見てみると、久弥からメールが届いていた。
『今から家にお邪魔していいかな?』
いつもはもっと丁寧な文章を送ってくる久弥が、
今日は少しだけ慌てているように感じた。
直感的に何か大事な用があると悟った亮は、
「知晴、ごめん!ちょっと急用ができて帰らなきゃ
いけないんだ」
そう言って手を合わす。
「そっか、分かった。小田桐さん呼ぶか?」
「うん。
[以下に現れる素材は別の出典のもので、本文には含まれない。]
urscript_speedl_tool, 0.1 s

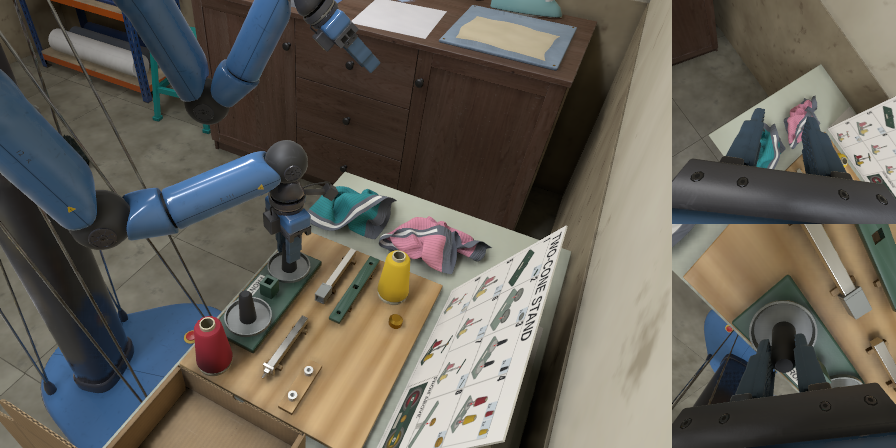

連絡してみる」
亮は持っていた携帯で小田桐を呼び出した。
いつもより長めのコールの後、
「はい」
いつもどおりの彼の低い声が応える。
今いる場所を知らせると、彼はすぐに向かいますと
言って電話を切った。
そうして、本当にすぐにやって来た。
「じゃあ、また明日!」
知晴に手を振ると、知晴もにっこり笑って
手を振り返す。
家路へと走る車の中で、亮は久弥に返事を
送った。
『まだ帰宅していませんが、すぐに戻ります』
久弥はすでに野神家に向かっているのだろう。
いつもの彼なら“了解”のひと言ぐらいは送ってくる
はずだが、今回はそれすらなかった。
よほど急いでいるのか。
亮の身体が、緊張で硬くなってきた。
小田桐の運転する車が屋敷に着いた時、
ちょうど久弥の四駆が姿を見せた。
小田桐が開けたドアから亮が降りると、
「亮ちゃん!」
そう言って久弥が亮にかけ寄る。
そして車を車庫に入れようと再び運転席に
乗り込もうとする小田桐に、久弥は信じられない
言葉を投げかけた。
「あなたにも聞いてもらいたいことがあります。